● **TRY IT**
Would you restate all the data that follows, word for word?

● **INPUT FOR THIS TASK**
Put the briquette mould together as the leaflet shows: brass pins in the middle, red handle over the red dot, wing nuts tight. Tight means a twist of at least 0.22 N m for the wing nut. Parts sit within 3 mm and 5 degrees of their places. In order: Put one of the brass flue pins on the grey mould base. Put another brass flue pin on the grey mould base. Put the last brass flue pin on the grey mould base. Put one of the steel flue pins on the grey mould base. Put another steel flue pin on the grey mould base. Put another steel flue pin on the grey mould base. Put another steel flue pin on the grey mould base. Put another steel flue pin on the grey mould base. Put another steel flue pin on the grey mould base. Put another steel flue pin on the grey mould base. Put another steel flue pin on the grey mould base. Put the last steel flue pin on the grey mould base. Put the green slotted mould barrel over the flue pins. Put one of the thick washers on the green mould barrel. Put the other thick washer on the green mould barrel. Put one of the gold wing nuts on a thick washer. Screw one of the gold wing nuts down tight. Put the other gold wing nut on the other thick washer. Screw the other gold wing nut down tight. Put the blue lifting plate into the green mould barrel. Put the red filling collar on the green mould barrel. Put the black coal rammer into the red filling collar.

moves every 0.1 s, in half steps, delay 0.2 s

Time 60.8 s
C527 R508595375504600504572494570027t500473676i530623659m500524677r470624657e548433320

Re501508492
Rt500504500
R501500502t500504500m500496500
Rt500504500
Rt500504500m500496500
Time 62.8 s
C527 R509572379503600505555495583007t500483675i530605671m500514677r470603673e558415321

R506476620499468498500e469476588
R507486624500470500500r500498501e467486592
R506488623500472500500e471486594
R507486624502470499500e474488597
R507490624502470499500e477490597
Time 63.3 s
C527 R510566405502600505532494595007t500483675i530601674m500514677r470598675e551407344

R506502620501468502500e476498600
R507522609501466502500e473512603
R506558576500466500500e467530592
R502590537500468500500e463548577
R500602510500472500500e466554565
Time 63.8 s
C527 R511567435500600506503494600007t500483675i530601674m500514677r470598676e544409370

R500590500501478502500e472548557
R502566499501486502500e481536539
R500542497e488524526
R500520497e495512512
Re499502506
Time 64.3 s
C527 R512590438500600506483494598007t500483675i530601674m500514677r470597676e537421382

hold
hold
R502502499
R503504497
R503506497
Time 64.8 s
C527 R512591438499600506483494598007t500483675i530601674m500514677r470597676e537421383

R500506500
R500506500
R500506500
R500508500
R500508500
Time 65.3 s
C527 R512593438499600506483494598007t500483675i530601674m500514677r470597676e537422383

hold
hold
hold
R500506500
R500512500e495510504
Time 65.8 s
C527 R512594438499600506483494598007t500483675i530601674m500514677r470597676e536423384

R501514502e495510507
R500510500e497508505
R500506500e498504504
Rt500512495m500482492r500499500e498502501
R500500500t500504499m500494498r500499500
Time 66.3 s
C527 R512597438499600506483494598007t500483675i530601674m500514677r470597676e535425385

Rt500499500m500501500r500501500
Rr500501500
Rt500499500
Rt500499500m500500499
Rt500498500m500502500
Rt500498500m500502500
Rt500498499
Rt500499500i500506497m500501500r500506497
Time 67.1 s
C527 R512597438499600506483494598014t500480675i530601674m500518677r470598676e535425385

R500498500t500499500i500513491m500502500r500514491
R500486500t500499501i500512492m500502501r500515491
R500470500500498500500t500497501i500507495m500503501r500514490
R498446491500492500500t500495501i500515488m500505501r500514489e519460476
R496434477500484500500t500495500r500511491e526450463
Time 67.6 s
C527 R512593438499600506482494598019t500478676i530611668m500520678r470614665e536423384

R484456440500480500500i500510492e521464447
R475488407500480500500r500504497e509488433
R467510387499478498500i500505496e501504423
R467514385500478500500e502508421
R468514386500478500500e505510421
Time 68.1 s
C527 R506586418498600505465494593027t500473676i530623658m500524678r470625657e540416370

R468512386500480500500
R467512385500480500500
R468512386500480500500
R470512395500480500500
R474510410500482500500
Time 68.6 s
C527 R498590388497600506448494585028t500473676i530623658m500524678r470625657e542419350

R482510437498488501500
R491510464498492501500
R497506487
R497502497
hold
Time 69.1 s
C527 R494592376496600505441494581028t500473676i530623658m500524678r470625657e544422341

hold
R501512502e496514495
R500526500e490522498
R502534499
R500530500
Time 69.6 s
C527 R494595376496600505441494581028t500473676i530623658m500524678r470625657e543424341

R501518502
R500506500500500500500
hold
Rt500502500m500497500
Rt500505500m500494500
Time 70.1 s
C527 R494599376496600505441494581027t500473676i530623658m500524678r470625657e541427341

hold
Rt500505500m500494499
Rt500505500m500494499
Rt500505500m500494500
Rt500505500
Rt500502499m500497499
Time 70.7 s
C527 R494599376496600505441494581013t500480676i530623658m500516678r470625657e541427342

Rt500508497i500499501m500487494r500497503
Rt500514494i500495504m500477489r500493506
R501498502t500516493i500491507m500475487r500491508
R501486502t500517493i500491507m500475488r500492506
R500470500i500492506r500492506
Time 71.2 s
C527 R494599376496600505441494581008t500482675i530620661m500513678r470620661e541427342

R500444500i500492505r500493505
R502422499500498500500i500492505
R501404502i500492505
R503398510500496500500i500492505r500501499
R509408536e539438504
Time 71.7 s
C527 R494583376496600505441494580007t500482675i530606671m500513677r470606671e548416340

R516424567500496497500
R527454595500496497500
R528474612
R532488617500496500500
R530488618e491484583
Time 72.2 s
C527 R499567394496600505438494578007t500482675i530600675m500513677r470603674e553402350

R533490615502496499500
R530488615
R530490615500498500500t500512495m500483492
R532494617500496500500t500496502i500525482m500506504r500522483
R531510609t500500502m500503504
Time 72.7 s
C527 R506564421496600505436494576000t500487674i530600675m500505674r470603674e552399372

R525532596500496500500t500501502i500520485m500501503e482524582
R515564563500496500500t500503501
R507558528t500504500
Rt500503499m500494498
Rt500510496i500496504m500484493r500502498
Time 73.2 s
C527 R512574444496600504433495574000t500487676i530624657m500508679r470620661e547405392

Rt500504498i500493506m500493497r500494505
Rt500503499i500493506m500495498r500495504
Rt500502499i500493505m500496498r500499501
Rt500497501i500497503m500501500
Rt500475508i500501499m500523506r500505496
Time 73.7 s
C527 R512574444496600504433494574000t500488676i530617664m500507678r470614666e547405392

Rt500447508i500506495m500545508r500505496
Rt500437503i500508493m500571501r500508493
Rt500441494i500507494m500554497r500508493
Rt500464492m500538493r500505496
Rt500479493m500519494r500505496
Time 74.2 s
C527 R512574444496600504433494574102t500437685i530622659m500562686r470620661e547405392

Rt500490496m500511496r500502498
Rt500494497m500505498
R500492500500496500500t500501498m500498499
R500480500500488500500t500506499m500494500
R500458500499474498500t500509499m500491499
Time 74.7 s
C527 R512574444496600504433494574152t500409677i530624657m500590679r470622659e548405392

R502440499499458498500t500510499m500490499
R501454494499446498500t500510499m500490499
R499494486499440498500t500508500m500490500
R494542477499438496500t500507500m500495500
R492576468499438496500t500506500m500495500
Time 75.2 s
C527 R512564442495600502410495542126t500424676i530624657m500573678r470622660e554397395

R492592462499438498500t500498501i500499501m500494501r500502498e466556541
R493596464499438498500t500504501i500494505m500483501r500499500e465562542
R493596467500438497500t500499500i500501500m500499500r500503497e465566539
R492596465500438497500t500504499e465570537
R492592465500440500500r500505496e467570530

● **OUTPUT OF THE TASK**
Put the briquette mould together as the leaflet shows: brass pins in the middle, red handle over the red dot, wing nuts tight. Tight means a twist of at least 0.22 N m for the wing nut. Parts sit within 3 mm and 5 degrees of their places. In order: Put one of the brass flue pins on the grey mould base. Put another brass flue pin on the grey mould base. Put the last brass flue pin on the grey mould base. Put one of the steel flue pins on the grey mould base. Put another steel flue pin on the grey mould base. Put another steel flue pin on the grey mould base. Put another steel flue pin on the grey mould base. Put another steel flue pin on the grey mould base. Put another steel flue pin on the grey mould base. Put another steel flue pin on the grey mould base. Put another steel flue pin on the grey mould base. Put the last steel flue pin on the grey mould base. Put the green slotted mould barrel over the flue pins. Put one of the thick washers on the green mould barrel. Put the other thick washer on the green mould barrel. Put one of the gold wing nuts on a thick washer. Screw one of the gold wing nuts down tight. Put the other gold wing nut on the other thick washer. Screw the other gold wing nut down tight. Put the blue lifting plate into the green mould barrel. Put the red filling collar on the green mould barrel. Put the black coal rammer into the red filling collar.

moves every 0.1 s, in half steps, delay 0.2 s

Time 60.8 s
C527 R508595375504600504572494570027t500473676i530623659m500524677r470624657e548433320

Re501508492
Rt500504500
R501500502t500504500m500496500
Rt500504500
Rt500504500m500496500
Time 62.8 s
C527 R509572379503600505555495583007t500483675i530605671m500514677r470603673e558415321

R506476620499468498500e469476588
R507486624500470500500r500498501e467486592
R506488623500472500500e471486594
R507486624502470499500e474488597
R507490624502470499500e477490597
Time 63.3 s
C527 R510566405502600505532494595007t500483675i530601674m500514677r470598675e551407344

R506502620501468502500e476498600
R507522609501466502500e473512603
R506558576500466500500e467530592
R502590537500468500500e463548577
R500602510500472500500e466554565
Time 63.8 s
C527 R511567435500600506503494600007t500483675i530601674m500514677r470598676e544409370

R500590500501478502500e472548557
R502566499501486502500e481536539
R500542497e488524526
R500520497e495512512
Re499502506
Time 64.3 s
C527 R512590438500600506483494598007t500483675i530601674m500514677r470597676e537421382

hold
hold
R502502499
R503504497
R503506497
Time 64.8 s
C527 R512591438499600506483494598007t500483675i530601674m500514677r470597676e537421383

R500506500
R500506500
R500506500
R500508500
R500508500
Time 65.3 s
C527 R512593438499600506483494598007t500483675i530601674m500514677r470597676e537422383

hold
hold
hold
R500506500
R500512500e495510504
Time 65.8 s
C527 R512594438499600506483494598007t500483675i530601674m500514677r470597676e536423384

R501514502e495510507
R500510500e497508505
R500506500e498504504
Rt500512495m500482492r500499500e498502501
R500500500t500504499m500494498r500499500
Time 66.3 s
C527 R512597438499600506483494598007t500483675i530601674m500514677r470597676e535425385

Rt500499500m500501500r500501500
Rr500501500
Rt500499500
Rt500499500m500500499
Rt500498500m500502500
Rt500498500m500502500
Rt500498499
Rt500499500i500506497m500501500r500506497
Time 67.1 s
C527 R512597438499600506483494598014t500480675i530601674m500518677r470598676e535425385

R500498500t500499500i500513491m500502500r500514491
R500486500t500499501i500512492m500502501r500515491
R500470500500498500500t500497501i500507495m500503501r500514490
R498446491500492500500t500495501i500515488m500505501r500514489e519460476
R496434477500484500500t500495500r500511491e526450463
Time 67.6 s
C527 R512593438499600506482494598019t500478676i530611668m500520678r470614665e536423384

R484456440500480500500i500510492e521464447
R475488407500480500500r500504497e509488433
R467510387499478498500i500505496e501504423
R467514385500478500500e502508421
R468514386500478500500e505510421
Time 68.1 s
C527 R506586418498600505465494593027t500473676i530623658m500524678r470625657e540416370

R468512386500480500500
R467512385500480500500
R468512386500480500500
R470512395500480500500
R474510410500482500500
Time 68.6 s
C527 R498590388497600506448494585028t500473676i530623658m500524678r470625657e542419350

R482510437498488501500
R491510464498492501500
R497506487
R497502497
hold
Time 69.1 s
C527 R494592376496600505441494581028t500473676i530623658m500524678r470625657e544422341

hold
R501512502e496514495
R500526500e490522498
R502534499
R500530500
Time 69.6 s
C527 R494595376496600505441494581028t500473676i530623658m500524678r470625657e543424341

R501518502
R500506500500500500500
hold
Rt500502500m500497500
Rt500505500m500494500
Time 70.1 s
C527 R494599376496600505441494581027t500473676i530623658m500524678r470625657e541427341

hold
Rt500505500m500494499
Rt500505500m500494499
Rt500505500m500494500
Rt500505500
Rt500502499m500497499
Time 70.7 s
C527 R494599376496600505441494581013t500480676i530623658m500516678r470625657e541427342

Rt500508497i500499501m500487494r500497503
Rt500514494i500495504m500477489r500493506
R501498502t500516493i500491507m500475487r500491508
R501486502t500517493i500491507m500475488r500492506
R500470500i500492506r500492506
Time 71.2 s
C527 R494599376496600505441494581008t500482675i530620661m500513678r470620661e541427342

R500444500i500492505r500493505
R502422499500498500500i500492505
R501404502i500492505
R503398510500496500500i500492505r500501499
R509408536e539438504
Time 71.7 s
C527 R494583376496600505441494580007t500482675i530606671m500513677r470606671e548416340

R516424567500496497500
R527454595500496497500
R528474612
R532488617500496500500
R530488618e491484583
Time 72.2 s
C527 R499567394496600505438494578007t500482675i530600675m500513677r470603674e553402350

R533490615502496499500
R530488615
R530490615500498500500t500512495m500483492
R532494617500496500500t500496502i500525482m500506504r500522483
R531510609t500500502m500503504
Time 72.7 s
C527 R506564421496600505436494576000t500487674i530600675m500505674r470603674e552399372

R525532596500496500500t500501502i500520485m500501503e482524582
R515564563500496500500t500503501
R507558528t500504500
Rt500503499m500494498
Rt500510496i500496504m500484493r500502498
Time 73.2 s
C527 R512574444496600504433495574000t500487676i530624657m500508679r470620661e547405392

Rt500504498i500493506m500493497r500494505
Rt500503499i500493506m500495498r500495504
Rt500502499i500493505m500496498r500499501
Rt500497501i500497503m500501500
Rt500475508i500501499m500523506r500505496
Time 73.7 s
C527 R512574444496600504433494574000t500488676i530617664m500507678r470614666e547405392

Rt500447508i500506495m500545508r500505496
Rt500437503i500508493m500571501r500508493
Rt500441494i500507494m500554497r500508493
Rt500464492m500538493r500505496
Rt500479493m500519494r500505496
Time 74.2 s
C527 R512574444496600504433494574102t500437685i530622659m500562686r470620661e547405392

Rt500490496m500511496r500502498
Rt500494497m500505498
R500492500500496500500t500501498m500498499
R500480500500488500500t500506499m500494500
R500458500499474498500t500509499m500491499
Time 74.7 s
C527 R512574444496600504433494574152t500409677i530624657m500590679r470622659e548405392

R502440499499458498500t500510499m500490499
R501454494499446498500t500510499m500490499
R499494486499440498500t500508500m500490500
R494542477499438496500t500507500m500495500
R492576468499438496500t500506500m500495500
Time 75.2 s
C527 R512564442495600502410495542126t500424676i530624657m500573678r470622660e554397395

R492592462499438498500t500498501i500499501m500494501r500502498e466556541
R493596464499438498500t500504501i500494505m500483501r500499500e465562542
R493596467500438497500t500499500i500501500m500499500r500503497e465566539
R492596465500438497500t500504499e465570537
R492592465500440500500r500505496e467570530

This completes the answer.